– Да. Не платили. Деньги кончились, – отшутилась хозяйка.
– Веселое местечко.
Стас взялся за ложку и с дальней дороги горячая каша, сваренная на воде, показалась ему вполне сносной. Хотя, может статься, хозяйка сумела ее хорошо приготовить. Тарелку он очесал на два счета. Поблагодарил и стал готовиться к ночлегу.
Внутреннее убранство дома Марьи Петровны назвать богатым смог бы только бушмен из пустыни Калахари. Небольшая кухня, печка с широкой плитой, за ней комнатка в три оконца. Платяной шкаф, железная кровать, круглый стол, да три стула. Тесно, но чисто. Первое, что бросилось в глаза гостю – длинные гирлянды пучков сушеной травы через всю кухню и комнату. За ними, словно за облаками, скрывался широкий ряд деревянных расписных икон. Заботливо пристроенные в красном углу и подсвеченные тремя дешевыми лампадками они гармонично вписывались в серые бревенчатые, тесанные стены, образуя роскошный алтарь в самой глубине дома. Все старые, прокопченные, с темными золотыми окладами.
Сурово взирали лики святых старцев. В самую душу прокрадывались. Даже слегка не по себе стало.
«Намоленые иконки, – оценил Стас, устраиваясь на лавке, – Лет сто каждой».
Ниже следовали полки с различной утварью. В неверном свете свечи угадывались медные тазики, ковшики, ступки, пара бронзовых крылатых подсвечников, фигурные кувшинчики, причудливые баночки, резные шкатулочки… Все на вид старые, может даже дореволюционные, цены, видимо, не малой при хорошем раскладе.
«Интересная полочка, – заметил антиквар, – Мебелишко – барахло, а шалабушки что надо».
Весь вечер, пока догорала свеча, Стас напряженно думал, как завтра лучше наладить разговор. Продолжать играть в искусствоведа и давить на патриотизм, или сразу предложить деньги? «На кой хрен ей это старье? – размышлял он, – Развесила иконы как в церкви. Кому они тут нужны? Хочется лик божий дома иметь, повесь дешевую картинку и плюхайся мордой об пол, сколько душе угодно. На кой черт надо антиквариат иметь? Лучше бы телевизор купила. Смотрела бы по вечерам новости. Просвещенной старушкой стала. Хотя у нее, судя по всему, электричества нет. Вот дыра, медвежий угол… Тоже мне знахарка выискалась.
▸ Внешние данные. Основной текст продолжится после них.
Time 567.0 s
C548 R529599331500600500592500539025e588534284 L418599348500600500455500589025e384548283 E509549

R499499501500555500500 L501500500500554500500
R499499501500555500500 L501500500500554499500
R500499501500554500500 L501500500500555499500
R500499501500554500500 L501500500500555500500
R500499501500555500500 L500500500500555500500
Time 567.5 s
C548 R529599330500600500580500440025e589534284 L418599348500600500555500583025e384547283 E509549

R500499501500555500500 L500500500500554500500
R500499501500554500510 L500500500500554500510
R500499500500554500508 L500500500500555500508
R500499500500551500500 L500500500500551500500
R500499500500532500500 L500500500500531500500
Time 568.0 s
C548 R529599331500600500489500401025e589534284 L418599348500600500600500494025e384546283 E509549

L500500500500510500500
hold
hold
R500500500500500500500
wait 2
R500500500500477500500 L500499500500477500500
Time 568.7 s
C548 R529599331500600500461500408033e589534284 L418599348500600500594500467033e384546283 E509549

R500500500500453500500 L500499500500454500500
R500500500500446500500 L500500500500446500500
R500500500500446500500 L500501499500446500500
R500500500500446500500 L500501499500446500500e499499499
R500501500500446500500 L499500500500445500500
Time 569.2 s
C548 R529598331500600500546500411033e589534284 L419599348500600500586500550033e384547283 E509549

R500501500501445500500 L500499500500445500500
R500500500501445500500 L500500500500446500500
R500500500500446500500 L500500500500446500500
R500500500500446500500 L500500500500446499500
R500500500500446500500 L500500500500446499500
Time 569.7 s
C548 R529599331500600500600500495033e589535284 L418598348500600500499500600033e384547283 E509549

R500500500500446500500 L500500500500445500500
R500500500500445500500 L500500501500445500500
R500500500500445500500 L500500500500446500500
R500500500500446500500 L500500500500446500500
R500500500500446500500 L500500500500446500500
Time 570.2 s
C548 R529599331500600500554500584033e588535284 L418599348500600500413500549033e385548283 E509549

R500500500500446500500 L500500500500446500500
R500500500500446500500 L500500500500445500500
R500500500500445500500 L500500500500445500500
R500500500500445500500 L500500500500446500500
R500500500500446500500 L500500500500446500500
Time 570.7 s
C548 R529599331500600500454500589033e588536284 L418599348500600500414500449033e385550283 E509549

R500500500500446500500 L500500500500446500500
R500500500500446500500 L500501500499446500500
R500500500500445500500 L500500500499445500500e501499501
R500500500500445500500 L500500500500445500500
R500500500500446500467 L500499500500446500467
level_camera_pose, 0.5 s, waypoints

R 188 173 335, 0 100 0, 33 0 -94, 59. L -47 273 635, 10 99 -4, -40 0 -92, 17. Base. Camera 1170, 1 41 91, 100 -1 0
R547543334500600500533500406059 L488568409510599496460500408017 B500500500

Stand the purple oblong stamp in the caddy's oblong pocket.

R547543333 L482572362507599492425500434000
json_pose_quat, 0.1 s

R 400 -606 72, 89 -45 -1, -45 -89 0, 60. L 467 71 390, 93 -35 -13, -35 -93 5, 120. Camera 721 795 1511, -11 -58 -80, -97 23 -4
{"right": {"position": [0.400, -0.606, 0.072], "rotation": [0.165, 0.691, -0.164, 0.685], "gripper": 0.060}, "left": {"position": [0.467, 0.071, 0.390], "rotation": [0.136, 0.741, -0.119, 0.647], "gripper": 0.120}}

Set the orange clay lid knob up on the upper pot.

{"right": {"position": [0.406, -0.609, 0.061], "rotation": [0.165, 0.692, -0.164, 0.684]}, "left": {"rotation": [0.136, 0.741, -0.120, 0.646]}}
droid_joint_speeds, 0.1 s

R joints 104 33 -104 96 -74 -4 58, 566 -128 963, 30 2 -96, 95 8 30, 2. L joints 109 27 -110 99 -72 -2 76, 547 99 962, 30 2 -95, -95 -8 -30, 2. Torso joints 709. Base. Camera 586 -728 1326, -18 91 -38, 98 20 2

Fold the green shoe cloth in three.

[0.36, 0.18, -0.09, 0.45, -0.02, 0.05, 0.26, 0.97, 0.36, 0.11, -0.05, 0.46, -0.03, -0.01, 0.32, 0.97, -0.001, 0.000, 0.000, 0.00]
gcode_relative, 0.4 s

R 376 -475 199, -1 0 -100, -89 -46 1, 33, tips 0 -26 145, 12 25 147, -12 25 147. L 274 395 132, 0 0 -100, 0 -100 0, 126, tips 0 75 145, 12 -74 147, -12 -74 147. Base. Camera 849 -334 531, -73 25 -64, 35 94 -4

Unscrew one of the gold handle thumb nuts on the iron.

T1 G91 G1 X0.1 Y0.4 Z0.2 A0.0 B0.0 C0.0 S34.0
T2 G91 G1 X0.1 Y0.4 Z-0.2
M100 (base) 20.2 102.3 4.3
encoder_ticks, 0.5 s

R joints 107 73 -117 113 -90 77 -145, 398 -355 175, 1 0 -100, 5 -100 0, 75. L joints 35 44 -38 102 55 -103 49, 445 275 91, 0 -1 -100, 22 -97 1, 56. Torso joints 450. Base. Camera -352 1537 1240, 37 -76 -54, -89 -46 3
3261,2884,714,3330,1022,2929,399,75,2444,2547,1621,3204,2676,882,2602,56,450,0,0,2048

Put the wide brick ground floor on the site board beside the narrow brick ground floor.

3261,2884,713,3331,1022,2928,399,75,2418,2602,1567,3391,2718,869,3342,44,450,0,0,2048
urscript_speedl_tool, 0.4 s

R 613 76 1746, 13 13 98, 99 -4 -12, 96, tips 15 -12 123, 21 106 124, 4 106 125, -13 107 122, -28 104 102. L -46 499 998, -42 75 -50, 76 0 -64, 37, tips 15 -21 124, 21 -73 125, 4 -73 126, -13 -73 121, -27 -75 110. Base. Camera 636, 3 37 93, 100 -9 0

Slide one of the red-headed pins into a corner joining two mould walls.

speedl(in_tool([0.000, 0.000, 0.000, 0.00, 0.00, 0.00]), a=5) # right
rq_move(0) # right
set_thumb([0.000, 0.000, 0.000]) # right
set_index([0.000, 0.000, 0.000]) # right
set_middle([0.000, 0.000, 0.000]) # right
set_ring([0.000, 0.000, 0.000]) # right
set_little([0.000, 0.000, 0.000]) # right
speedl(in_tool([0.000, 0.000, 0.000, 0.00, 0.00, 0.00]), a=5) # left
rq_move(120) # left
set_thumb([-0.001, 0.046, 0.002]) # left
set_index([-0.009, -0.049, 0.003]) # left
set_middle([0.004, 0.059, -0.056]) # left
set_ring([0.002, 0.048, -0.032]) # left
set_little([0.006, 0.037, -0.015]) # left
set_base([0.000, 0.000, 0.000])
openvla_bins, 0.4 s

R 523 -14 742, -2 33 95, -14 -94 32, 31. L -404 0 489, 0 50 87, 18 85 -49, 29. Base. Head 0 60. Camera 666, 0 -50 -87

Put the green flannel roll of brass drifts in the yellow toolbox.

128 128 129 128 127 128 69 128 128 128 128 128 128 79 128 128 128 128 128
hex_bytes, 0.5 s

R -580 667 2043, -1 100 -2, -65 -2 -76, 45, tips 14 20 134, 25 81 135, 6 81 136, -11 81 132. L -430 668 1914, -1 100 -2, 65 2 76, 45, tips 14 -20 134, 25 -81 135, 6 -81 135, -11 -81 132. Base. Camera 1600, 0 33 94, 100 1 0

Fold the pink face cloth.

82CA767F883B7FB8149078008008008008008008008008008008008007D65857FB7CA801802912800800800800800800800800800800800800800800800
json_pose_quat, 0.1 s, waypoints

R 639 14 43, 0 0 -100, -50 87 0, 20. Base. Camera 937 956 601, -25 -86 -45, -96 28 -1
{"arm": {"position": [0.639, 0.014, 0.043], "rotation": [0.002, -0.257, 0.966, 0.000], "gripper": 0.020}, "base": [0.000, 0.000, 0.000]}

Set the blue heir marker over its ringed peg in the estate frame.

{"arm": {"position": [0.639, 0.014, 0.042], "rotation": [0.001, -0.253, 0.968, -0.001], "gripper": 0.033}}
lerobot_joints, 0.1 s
Шарлатанка лесная. Обросла мхом, пожрать толком нечего. Чего ей в такой глуши надо? Перебралась бы в город, сшибала бы деньгу с лохов, клиентов там хоть отбавляй. Облапошивай, и живи красиво. Говорят, эти экстрасенки хорошо загребают… Мне бы эти иконки у нее взять, я бы Натану Григорьевичу их на стол оп-па. На те, Натан Григорьевич. Станислав Стопкин тоже не лыком шит. Могём и мы кой чего! Вот он бы припух. Наварил бы себе с них хороший гешефт. И мне бы отпало. Но главное уважать бы стал. Компаньоном, может быть, сделал… На кой черт ей эти иконы? Что она с них имеет? Тут же никого нет. Какой от них прок? Ни себе, ни людям. Нет, надо их брать. Но как? Упрямая, судя по всему, баба».
И так ему захотелось иконы прибрать, что он проворочался на жесткой скамье практически всю ночь, не смыкая глаз, слушая, как проникновенно глубоко воют за окном в лесу волки.
* * *
Утро выдалось пасмурное, сырое. Марья Петровна встала рано, запахнулась в махровый халат, загремела кастрюлями. Стала растапливать печь. Разбудила ночлежника. Пришлось тому подниматься.
– Доброе утро, – пробурчал он вежливо.
– Здравствуйте, – ответствовала она.
Стас ополоснул лицо холодной водой из рукомойника, сел за кухонный стол в ожидании завтрака.
– Кофе нет. Чай травяной. Вон хлеба себе отрежь, если хочешь, – догадалась хозяйка, – Кашу вчера доели. Сегодня не варила. С утра не ем. Заварка в чайнике, – сказала и вышла во двор.